About this Event
1669 Euclid Avenue, Boulder, CO 80309
Join us for a Faculty & Graduate Student Research Colloquium, led by Dr. Laura Leibman. This event is part of the Program in Jewish Studies' 2025 Bender Visiting Scholar Program.
Branded as impure, Jewish sex workers and traffickers were banned from burial in Jewish communal cemeteries in New York, Buenos Aires, Rio de Janeiro, São Paulo, Constantinople, and South Africa in the late nineteenth and early twentieth century. In response, Jewish criminal organizations across the Americas created their own burial societies and cemeteries where members could be buried with religious rites and honor. While their cemeteries in Brazil and Argentina have garnered extensive scholarly interest, the cemeteries in New York have gone virtually unstudied. In this colloquium Leibman discusses her fieldwork in the “pimps and prostitutes” cemeteries in Brooklyn and Queens, NY in Summer 2024 through the lens of space, honorifics, and familial connections.
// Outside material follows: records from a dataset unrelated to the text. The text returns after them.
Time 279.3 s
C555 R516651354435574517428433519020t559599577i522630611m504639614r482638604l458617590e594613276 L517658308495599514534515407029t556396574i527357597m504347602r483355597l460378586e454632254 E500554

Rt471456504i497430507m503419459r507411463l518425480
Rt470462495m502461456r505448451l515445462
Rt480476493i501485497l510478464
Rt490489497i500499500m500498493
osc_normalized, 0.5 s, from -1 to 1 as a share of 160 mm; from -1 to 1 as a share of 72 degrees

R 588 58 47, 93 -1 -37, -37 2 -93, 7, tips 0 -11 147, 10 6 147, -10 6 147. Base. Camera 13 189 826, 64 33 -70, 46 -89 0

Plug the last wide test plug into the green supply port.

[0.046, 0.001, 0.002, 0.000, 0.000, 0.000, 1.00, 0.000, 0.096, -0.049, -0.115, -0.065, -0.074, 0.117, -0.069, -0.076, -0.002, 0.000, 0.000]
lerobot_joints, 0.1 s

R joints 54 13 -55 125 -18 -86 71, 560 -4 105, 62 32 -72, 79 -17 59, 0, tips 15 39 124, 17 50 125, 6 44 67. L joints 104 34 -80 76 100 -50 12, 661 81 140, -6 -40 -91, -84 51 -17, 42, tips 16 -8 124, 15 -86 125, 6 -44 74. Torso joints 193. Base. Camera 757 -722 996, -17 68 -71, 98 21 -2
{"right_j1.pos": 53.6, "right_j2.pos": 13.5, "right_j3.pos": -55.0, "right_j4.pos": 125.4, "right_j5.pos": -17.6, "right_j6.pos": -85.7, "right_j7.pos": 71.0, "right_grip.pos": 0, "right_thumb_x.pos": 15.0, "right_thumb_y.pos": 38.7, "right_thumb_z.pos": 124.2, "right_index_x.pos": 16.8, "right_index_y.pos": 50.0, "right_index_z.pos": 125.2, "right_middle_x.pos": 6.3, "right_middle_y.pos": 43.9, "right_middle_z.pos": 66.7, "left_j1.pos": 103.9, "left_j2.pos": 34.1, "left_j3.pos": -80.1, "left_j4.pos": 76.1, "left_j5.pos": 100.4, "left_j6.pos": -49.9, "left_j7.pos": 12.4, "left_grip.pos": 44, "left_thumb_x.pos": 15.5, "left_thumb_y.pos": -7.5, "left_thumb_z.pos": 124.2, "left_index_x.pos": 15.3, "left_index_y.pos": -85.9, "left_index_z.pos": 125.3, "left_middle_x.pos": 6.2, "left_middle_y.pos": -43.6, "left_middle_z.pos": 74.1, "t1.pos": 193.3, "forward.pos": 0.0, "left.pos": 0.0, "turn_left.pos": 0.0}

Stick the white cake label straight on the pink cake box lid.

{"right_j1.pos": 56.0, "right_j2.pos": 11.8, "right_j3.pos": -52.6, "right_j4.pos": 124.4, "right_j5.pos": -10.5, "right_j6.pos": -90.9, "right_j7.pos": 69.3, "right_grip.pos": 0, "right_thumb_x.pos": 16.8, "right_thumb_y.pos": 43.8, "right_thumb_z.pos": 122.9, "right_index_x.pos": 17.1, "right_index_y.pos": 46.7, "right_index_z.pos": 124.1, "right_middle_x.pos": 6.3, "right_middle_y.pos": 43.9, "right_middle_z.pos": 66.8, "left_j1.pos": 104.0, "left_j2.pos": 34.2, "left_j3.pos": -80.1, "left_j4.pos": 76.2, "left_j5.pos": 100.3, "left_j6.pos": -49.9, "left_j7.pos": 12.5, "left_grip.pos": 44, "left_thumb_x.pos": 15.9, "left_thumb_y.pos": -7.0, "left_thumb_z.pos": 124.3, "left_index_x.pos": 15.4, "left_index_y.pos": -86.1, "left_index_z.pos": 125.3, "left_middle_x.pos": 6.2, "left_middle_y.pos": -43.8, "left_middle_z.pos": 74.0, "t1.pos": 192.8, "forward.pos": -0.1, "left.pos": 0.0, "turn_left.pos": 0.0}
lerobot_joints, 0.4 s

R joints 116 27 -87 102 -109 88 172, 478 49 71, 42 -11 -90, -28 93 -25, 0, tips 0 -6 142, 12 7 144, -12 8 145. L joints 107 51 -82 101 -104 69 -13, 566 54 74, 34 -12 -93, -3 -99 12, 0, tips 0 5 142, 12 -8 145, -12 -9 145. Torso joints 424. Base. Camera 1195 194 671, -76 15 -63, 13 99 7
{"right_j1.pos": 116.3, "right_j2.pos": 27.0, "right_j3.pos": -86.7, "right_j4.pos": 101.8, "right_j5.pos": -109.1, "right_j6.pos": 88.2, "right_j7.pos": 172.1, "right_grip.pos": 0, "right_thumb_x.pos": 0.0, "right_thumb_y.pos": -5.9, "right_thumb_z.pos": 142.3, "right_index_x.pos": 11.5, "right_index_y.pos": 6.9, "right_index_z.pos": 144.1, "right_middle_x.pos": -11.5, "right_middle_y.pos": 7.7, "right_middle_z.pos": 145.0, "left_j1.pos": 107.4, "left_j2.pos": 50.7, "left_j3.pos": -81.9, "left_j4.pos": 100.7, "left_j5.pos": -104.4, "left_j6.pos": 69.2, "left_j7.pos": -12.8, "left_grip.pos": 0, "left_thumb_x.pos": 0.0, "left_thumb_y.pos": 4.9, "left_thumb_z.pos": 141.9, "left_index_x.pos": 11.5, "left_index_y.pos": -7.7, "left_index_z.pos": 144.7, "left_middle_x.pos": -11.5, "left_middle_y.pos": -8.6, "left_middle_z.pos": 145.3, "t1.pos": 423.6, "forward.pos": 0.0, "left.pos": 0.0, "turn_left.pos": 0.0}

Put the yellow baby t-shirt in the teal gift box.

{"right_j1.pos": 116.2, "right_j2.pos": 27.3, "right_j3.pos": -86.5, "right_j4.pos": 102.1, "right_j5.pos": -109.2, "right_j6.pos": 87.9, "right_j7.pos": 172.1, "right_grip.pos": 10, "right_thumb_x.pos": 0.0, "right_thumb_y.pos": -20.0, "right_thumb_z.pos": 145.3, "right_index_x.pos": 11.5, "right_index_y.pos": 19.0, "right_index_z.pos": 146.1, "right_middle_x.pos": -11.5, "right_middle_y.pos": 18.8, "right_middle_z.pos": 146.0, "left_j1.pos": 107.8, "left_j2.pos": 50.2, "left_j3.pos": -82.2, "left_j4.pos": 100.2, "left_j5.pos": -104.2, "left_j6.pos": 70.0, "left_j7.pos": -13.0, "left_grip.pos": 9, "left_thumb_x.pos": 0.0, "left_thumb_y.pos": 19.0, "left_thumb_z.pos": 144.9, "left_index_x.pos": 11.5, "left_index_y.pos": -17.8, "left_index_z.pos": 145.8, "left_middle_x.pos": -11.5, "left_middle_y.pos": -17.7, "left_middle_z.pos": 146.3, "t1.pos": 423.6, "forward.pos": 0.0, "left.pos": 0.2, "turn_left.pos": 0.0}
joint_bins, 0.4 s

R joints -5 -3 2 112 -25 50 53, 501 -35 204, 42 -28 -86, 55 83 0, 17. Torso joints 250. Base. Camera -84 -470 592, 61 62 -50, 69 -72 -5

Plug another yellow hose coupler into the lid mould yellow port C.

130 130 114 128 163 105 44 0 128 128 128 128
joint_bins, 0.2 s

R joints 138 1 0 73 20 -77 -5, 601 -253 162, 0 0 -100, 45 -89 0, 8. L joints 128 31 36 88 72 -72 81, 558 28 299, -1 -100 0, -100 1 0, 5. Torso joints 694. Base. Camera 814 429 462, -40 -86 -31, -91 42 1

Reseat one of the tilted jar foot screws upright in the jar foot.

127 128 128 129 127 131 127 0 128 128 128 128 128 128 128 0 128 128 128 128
She argues that the New York cemeteries of the impure both mirror and refute concerns about death and Jewish purity in the nearby city of the living.
Laura Arnold Leibman is the Leonard J. Milberg '53 Professor in American Jewish Studies. Her work focuses religion and the daily lives of women and children in early America and uses everyday objects to help bring their stories back to life. She is President of the Association for Jewish Studies, and the author of the author of The Art of the Jewish Family: A History of Women in Early New York in Five Objects (Bard Graduate Center, 2020) which won three National Jewish Book Awards. Her earlier book Messianism, Secrecy and Mysticism: A New Interpretation of Early American Jewish Life (2012) won a Jordan Schnitzer Book Award and a National Jewish Book Award. Her most recent monograph, Once We Were Slaves (Oxford UP, 2021) was a finalist for a National Jewish Book Award and the Saul Viener Book Prize, and is about an early multiracial Jewish family who began their lives enslaved in the Caribbean and became some of the wealthiest Jews in New York. She is currently working on a book about Jews and textiles during the long nineteenth century.
Photo Description: Mourning the Dead at Cemitério Israelita de Inhaúma ("Cemitério das Polacas"), Rio de Janiero, Brazil, 1934. Photo courtesy Felipe Parada.